Runs one thread that first sets a to 5 and then sets b to 10.
Starts a second thread that reads these 2 fields into local vars and then prints these.
The JVM spec says that it is valid for a JVM to:
Print 0/0
Print 5/0
Print 0/10
Print 5/10
But it would not be legal for a JVM to e.g. print '20/20', or '10/5'.
Let's zoom in on the 0/10 case because that is utterly bizarre - how could a JVM possibly do that? Well, reordering!
WILL a JVM print 0/10? On some combinations of JVM vender and version+Architecture+OS+phase of the moon, YES IT WILL. On most, no it won't. Ever. Still, imagine you wrote this code, you rely on 0/10 NEVER occurring, and you test the heck out of your code, and you verify that indeed, even running the test a million times, it never happens. You ship it to the production server and it runs fine for a week and then just as you are giving the demo to the really important potential customer, all heck breaks loose: Your app is broken, as from time to time the 0/10 case does occur.
You file a bug with your JVM vendor. And they close it as 'intended behaviour - wontfix'. That will really happen, because that really is the intended behaviour. _If you write code that relies on a thing being true that is NOT guaranteed by the JMM, then YOU wrote a bug, even if on your particular hardware on this particular day it is completely impossible for you to make this bug occur right now.
This means one simple and very nasty conclusion is the only correct one: You cannot test this stuff.
So, if you adhere to the rule that if there are no tests then you can't know if you code works, guess what? You cannot ever know if your code is fine.
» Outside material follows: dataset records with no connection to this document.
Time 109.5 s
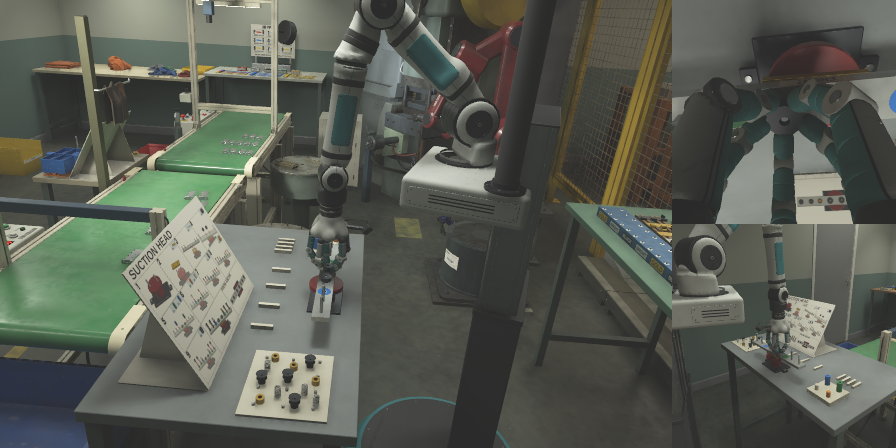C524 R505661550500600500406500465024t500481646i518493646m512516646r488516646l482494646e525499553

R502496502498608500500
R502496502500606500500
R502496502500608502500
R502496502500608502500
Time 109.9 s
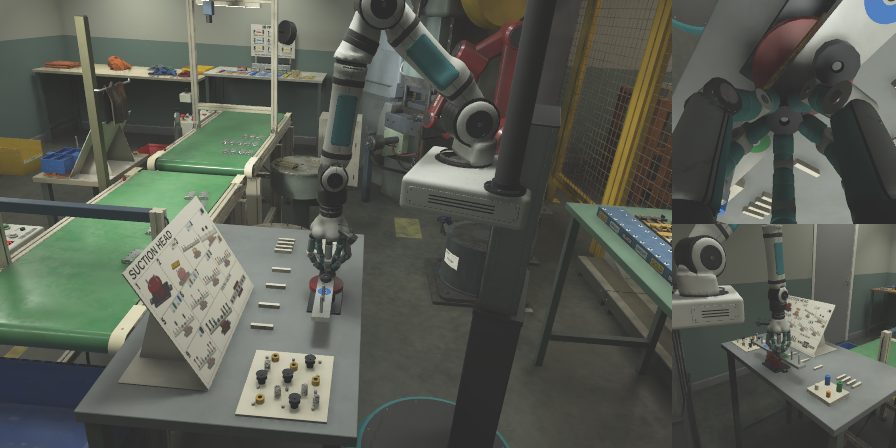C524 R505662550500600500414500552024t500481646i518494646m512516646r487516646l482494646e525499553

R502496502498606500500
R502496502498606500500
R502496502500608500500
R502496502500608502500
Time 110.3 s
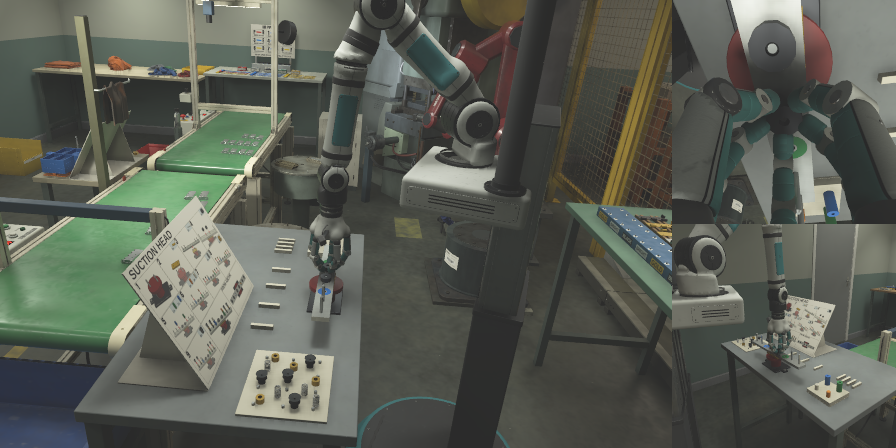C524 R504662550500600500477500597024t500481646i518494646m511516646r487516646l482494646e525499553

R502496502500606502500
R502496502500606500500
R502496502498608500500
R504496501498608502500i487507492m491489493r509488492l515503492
Ever.
That then leads to the conclusion that you don't want to write any such code.
This sounds crazy (how can you simply not ever, ever write anything multicore?) but it's not as nuts as you think. This only comes up if 2 threads are dependent on ordering relative to each other for some in-process action. For example, if two threads are both accessing the same field of the same instance. Simply... don't do that.
It's easier than you think: If all 'communication' between threads goes via the database and you know how to use transactions in databases, voila. Or you use a message bus service like RabbitMQ.
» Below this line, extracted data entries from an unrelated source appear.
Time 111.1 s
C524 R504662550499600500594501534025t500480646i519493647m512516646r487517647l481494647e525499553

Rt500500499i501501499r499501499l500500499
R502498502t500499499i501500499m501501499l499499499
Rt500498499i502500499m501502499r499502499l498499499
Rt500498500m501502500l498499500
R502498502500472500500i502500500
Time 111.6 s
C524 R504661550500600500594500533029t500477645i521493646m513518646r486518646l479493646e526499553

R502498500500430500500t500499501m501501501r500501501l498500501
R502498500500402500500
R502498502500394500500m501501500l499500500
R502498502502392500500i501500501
If for some job you really must write multithread code where the threads interact with each other, don't shoot the messenger: It is NOT POSSIBLE to test that you did it right. So write it very carefully.
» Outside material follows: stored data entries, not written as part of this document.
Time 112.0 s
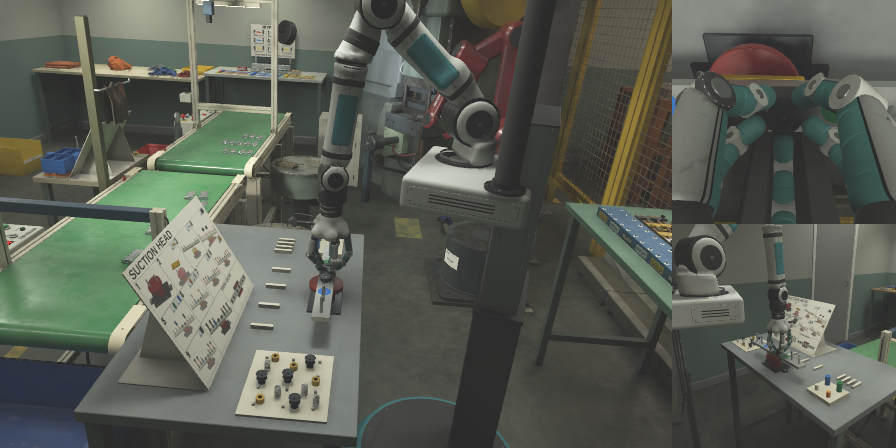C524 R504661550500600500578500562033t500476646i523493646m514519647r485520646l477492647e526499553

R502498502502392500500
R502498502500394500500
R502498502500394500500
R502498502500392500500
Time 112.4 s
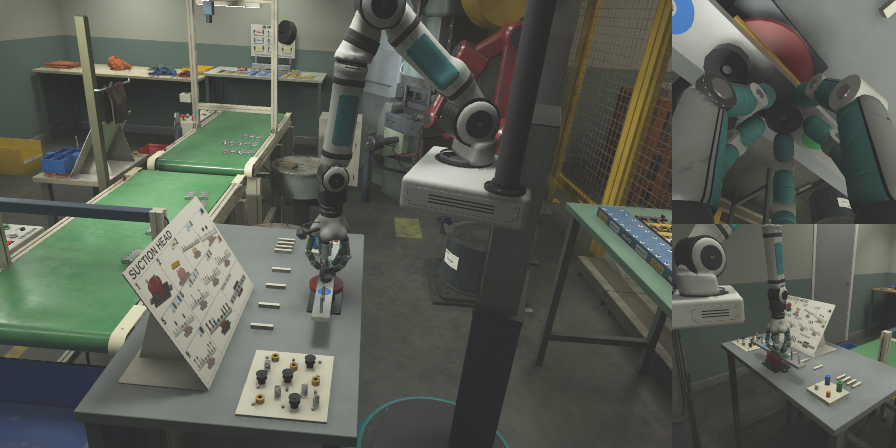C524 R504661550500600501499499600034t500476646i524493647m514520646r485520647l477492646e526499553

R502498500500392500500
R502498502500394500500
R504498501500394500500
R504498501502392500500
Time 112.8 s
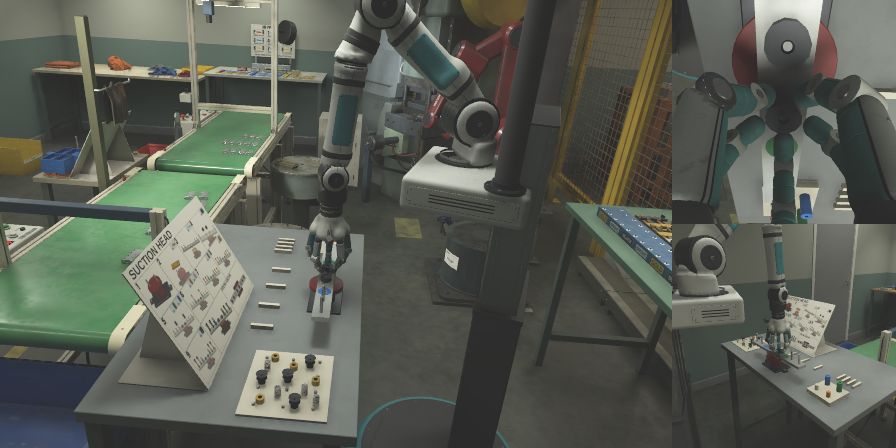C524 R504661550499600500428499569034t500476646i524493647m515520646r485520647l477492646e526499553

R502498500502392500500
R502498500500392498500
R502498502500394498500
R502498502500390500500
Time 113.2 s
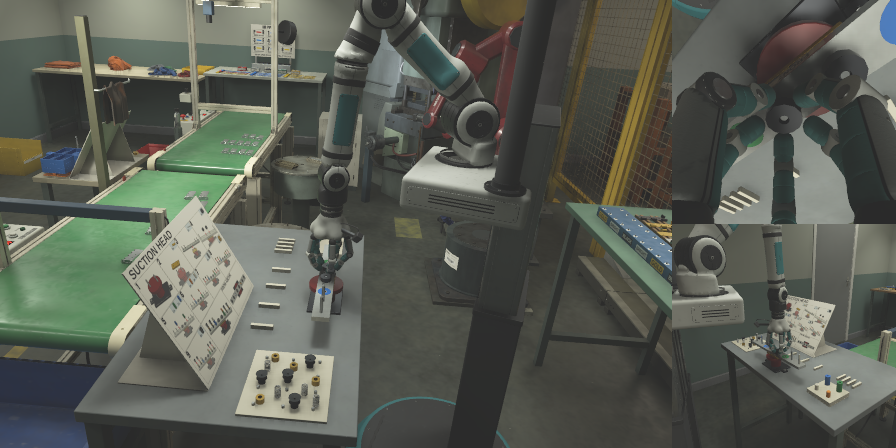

A second conclusion is that the JMM doesn't explain how things work or what happens. It merely says: IF you follow these rules, I guarantee you that THIS will happen. If you don't follow these rules, anything can happen. A JVM is free to do all sorts of crazy shenanigans, and this documentation nor any other documentation will ever enumerate all the crazy things that could happen. After all, there are at least 38400 different combinations and it's crazy to attempt to document all 38400!
So, what are the core rules?
The core rules are so-called happens-before relationships. The basic rule is simply this:
There are various ways to establish H-B relationships. Such a relationship is always between 2 lines of code. 2 lines of code might be unrelated, H-B wise. Or, the rules state that line A 'happens-before' line B.
If and only if the rules state this, then it will be impossible to observe a state of the universe (the values of all fields of all instances in the entire JVM) at line B as it was before line A ran.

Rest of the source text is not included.